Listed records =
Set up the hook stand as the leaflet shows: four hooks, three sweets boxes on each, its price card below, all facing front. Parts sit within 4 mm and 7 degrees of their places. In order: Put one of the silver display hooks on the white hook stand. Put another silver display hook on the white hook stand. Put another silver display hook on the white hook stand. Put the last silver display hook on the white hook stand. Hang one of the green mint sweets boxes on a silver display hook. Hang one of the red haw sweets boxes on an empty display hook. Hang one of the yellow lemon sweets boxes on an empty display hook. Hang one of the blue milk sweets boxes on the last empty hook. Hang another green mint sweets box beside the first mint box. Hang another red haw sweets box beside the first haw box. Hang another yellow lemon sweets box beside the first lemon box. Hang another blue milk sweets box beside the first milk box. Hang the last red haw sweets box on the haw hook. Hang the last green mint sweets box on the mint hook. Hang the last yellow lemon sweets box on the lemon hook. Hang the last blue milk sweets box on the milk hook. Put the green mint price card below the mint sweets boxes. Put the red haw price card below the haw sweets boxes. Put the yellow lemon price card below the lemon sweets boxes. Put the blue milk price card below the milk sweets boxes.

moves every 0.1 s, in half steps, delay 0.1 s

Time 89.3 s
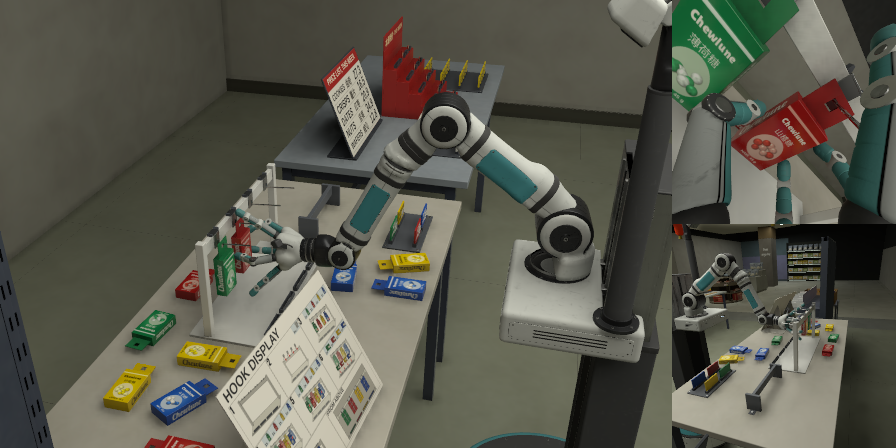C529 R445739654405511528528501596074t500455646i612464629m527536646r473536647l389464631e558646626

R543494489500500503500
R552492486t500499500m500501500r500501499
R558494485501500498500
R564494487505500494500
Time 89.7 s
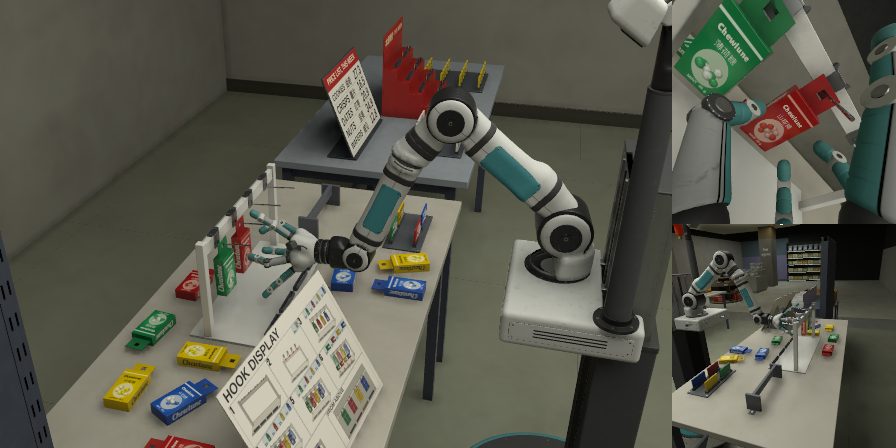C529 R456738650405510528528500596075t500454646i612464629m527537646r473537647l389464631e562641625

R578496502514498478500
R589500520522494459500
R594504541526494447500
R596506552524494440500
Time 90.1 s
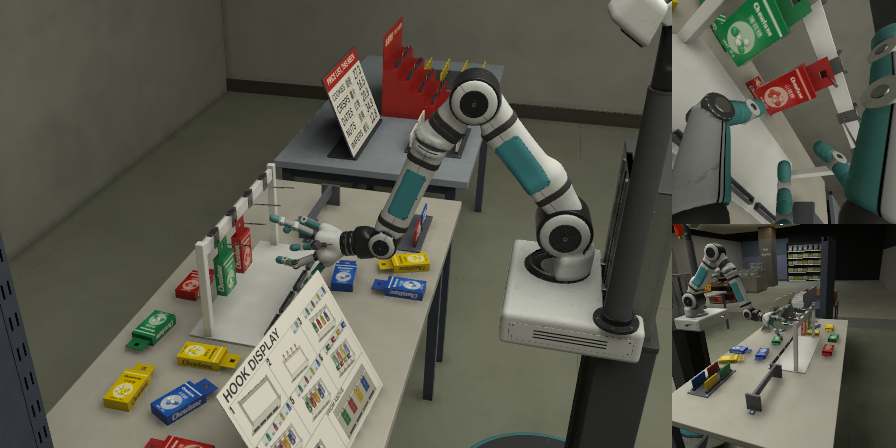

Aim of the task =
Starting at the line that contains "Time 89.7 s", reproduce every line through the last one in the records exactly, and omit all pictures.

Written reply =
Time 89.7 s
C529 R456738650405510528528500596075t500454646i612464629m527537646r473537647l389464631e562641625

R578496502514498478500
R589500520522494459500
R594504541526494447500
R596506552524494440500
Time 90.1 s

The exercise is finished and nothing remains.